The aim of the ASSASSINN project was to develop a multifunctional cell that would optimise both the quality and time of assembly processes. In particular, assembly processes that occur during the construction of an aircraft fuselage. Technology such as artificial intelligence, augmented reality, mixed reality and collaborative robotics have been integrated into the cell.
The methodology for developing the cell consisted of defining use cases that represent assembly processes in the construction of a fuselage. The use cases have been sequentially defined and implemented.
The first case involved the assembly of intercostal parts. First, the operator must uninstall the intercostal part, then apply sealant to the part and, once the intercostal part is ready, reinstall it on the fuselage. First, a module called activity manager was developed, which controls the different components of the cell and the status of the assembly process. The following modules were then developed:
- A mixed reality application to assist the operator. The application shows the operator the assembly instructions and, using holograms, where to install the intercostal part. The operator communicates with the cell via this application.

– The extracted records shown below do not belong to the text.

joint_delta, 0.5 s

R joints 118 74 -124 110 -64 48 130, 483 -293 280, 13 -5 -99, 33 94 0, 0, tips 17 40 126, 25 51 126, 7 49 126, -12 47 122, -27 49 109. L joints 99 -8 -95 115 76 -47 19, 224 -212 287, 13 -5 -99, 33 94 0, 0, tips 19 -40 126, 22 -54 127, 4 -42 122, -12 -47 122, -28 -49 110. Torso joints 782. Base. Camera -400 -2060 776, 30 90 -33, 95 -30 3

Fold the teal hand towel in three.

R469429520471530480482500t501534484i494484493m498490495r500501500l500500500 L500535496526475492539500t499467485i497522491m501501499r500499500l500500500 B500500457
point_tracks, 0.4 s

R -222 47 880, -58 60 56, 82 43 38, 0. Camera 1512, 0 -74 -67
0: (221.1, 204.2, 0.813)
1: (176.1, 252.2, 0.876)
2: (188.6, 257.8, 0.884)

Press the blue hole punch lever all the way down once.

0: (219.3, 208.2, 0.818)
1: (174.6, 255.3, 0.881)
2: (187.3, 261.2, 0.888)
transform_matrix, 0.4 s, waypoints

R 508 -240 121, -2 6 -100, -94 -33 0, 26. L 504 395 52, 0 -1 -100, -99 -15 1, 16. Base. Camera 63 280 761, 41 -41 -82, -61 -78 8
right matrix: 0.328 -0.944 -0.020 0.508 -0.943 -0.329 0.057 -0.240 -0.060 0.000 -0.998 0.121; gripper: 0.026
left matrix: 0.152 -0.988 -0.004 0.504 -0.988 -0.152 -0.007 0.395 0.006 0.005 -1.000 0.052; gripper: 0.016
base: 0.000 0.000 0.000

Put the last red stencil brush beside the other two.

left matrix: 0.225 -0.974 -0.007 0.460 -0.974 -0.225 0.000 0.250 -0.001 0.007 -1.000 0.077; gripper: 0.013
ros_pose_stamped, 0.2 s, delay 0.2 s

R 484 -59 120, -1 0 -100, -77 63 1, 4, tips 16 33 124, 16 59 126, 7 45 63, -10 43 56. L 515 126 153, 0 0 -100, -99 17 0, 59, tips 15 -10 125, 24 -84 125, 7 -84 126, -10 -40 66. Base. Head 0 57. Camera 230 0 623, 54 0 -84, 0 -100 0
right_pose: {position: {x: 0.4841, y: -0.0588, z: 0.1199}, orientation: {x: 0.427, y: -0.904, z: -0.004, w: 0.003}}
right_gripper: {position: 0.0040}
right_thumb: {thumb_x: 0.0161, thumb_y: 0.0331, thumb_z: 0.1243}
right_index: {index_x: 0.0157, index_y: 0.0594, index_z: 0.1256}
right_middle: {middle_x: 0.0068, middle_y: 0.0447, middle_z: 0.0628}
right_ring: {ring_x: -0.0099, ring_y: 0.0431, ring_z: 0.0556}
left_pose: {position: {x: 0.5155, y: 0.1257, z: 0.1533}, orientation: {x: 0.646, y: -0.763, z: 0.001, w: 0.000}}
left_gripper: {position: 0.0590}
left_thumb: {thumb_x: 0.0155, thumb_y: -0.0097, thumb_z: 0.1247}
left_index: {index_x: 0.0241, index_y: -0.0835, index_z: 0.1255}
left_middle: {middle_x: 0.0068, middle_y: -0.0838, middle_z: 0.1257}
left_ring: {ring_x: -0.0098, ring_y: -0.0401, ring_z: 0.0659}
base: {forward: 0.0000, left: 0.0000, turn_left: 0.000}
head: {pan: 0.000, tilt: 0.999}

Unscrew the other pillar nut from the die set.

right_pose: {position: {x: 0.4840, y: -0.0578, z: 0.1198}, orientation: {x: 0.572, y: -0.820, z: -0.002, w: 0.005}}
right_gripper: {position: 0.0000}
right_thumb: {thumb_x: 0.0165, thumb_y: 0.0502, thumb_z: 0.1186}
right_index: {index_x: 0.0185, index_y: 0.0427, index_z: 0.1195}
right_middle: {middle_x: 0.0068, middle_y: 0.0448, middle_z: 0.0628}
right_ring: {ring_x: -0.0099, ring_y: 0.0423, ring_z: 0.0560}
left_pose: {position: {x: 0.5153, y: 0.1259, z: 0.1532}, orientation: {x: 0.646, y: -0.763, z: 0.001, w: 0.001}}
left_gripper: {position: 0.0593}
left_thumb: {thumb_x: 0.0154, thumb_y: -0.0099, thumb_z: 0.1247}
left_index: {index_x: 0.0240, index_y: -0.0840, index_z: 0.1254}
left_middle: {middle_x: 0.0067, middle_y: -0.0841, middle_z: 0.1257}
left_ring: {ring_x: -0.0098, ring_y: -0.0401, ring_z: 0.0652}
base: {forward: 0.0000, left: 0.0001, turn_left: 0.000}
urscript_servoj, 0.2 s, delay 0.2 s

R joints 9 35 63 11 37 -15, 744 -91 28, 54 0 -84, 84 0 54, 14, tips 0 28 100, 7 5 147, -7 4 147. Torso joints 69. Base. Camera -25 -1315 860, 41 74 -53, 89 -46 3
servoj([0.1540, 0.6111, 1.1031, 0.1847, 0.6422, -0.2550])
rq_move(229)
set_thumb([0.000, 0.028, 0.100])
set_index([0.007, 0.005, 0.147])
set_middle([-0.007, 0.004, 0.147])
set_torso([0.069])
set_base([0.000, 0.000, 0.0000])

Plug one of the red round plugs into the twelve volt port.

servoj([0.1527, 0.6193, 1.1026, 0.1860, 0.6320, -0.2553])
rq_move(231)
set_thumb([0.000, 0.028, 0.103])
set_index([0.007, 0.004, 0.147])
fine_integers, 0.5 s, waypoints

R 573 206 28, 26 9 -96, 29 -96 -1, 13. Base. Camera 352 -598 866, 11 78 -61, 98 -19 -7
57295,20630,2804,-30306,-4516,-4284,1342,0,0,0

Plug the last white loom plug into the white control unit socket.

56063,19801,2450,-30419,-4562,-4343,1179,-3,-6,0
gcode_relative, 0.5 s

- An automatic application of sealant. When the operator places the intercostal part on a table, the cell identifies its position using an area scanner and applies the sealant using a robotic arm.
- A quality inspection system. Using a linear scanner guided by the robotic arm, the quality of the sealant that has been applied is analysed and in case of errors, rework is carried out.

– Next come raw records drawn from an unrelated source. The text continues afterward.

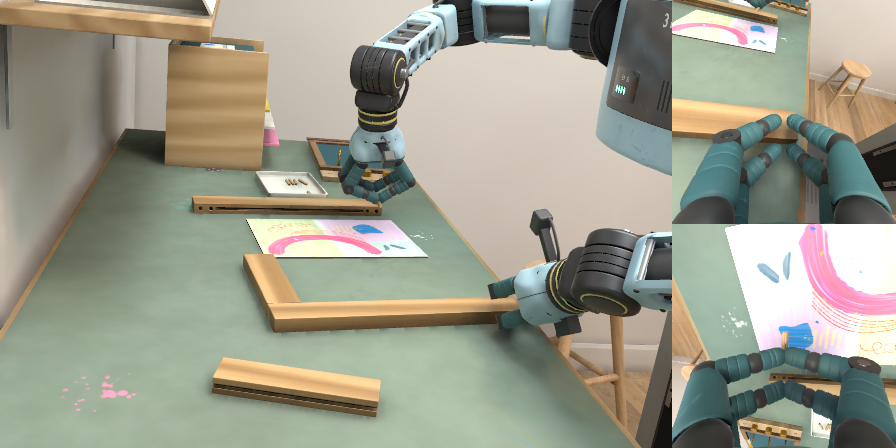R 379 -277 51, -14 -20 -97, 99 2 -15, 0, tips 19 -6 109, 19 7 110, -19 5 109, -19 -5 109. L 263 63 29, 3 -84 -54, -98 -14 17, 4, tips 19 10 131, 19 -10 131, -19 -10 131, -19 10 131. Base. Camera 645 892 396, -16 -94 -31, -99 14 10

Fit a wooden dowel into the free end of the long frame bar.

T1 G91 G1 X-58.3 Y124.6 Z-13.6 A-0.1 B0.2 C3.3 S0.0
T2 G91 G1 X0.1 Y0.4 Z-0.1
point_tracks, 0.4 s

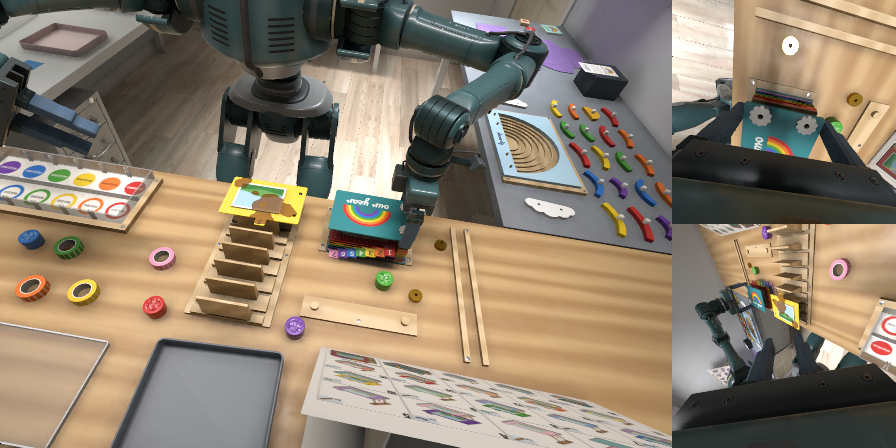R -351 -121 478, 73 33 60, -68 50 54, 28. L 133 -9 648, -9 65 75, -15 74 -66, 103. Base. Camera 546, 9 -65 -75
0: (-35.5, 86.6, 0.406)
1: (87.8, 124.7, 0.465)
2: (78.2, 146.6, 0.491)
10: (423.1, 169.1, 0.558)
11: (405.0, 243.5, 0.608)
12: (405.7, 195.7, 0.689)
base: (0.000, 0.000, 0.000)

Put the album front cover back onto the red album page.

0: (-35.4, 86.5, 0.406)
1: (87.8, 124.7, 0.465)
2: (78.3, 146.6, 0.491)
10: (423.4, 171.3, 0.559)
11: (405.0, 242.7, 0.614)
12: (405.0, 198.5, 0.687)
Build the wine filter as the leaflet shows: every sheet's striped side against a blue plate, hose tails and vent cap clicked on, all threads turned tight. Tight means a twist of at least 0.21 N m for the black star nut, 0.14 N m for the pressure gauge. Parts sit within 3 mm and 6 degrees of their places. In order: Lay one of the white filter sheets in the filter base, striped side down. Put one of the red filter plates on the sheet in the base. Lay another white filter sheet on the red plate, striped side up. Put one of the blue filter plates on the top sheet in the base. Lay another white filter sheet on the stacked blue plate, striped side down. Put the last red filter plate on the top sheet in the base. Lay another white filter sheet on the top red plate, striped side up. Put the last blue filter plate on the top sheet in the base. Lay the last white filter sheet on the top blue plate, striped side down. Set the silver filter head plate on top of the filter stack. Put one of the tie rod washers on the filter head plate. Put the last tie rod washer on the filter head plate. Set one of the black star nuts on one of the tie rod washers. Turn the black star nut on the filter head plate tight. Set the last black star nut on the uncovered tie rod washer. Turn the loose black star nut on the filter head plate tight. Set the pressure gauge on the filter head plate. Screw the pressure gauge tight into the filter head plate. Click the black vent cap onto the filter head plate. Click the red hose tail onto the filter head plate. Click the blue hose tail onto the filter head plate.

In the second use case, an augmented reality system was developed to assist the operator during cable assembly. The application provides the operator with all the information needed to perform each assembly step. In some cases, after the step has been performed, artificial intelligence algorithms are run to identify whether the step has been performed correctly. Mainly, to identify if the correct cable has been inserted in the correct hole of the connector.

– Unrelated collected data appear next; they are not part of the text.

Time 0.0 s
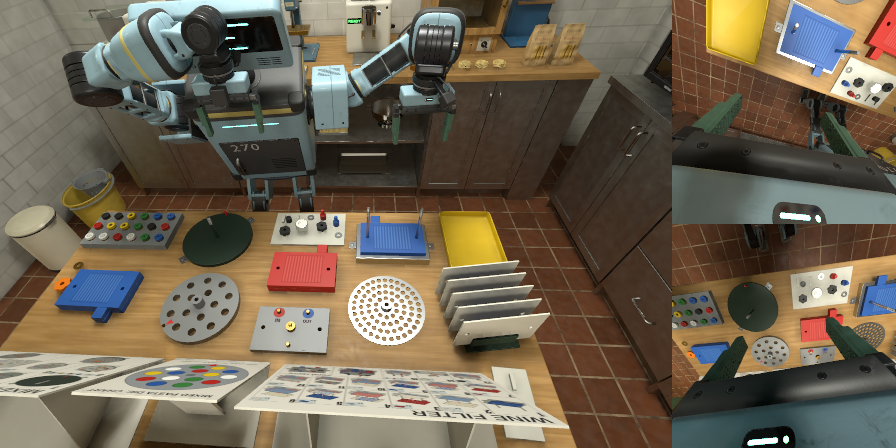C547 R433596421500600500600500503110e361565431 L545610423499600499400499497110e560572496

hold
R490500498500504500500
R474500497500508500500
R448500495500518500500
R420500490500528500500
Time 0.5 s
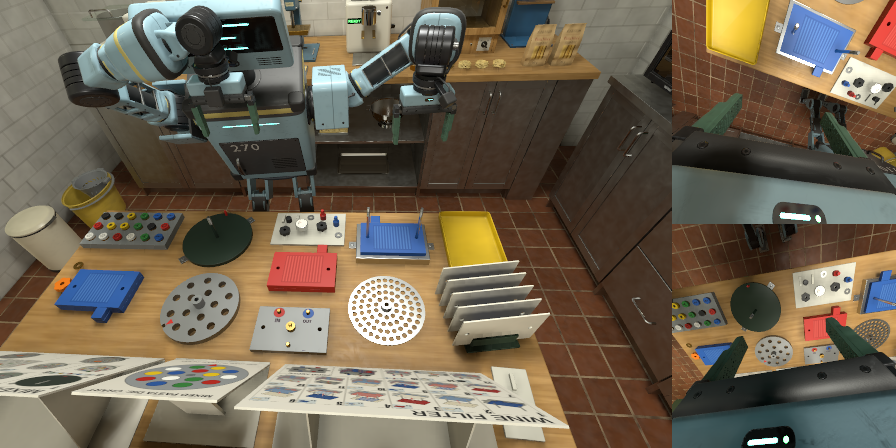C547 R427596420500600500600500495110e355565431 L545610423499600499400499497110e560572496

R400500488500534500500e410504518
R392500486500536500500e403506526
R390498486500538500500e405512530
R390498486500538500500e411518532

The next use case involved the installation of structural parts as brackets on the fuselage. The operator is assisted with a mixed reality application similar to the one developed in the first use case. Once all the parts have been assembled, the operator using a collaborative robot and an area scanner reconstructs all the assembly area. An algorithm checks if all parts have been assembled correctly, if not, it informs the operator of the errors for repair.
Also, a feasibility evaluation to study the use of AI for automatic FOD recognition was carried. Two approaches, NERF (Neural Radiance Fields) and OLN(Object Localizer Network), have been considered to address the issue. Each has a different approach: the first one tries to find the differences between 2 images and the second one tries to learn what the foreign objects are.
After developing each use case, they have been validated at Topic Manager Plant.
Various dissemination tasks have been carried out during the project, mainly its dissemination in social networks and press. As a result of the work carried out, four articles have been published in open access journals and it is expected to publish other results the next months.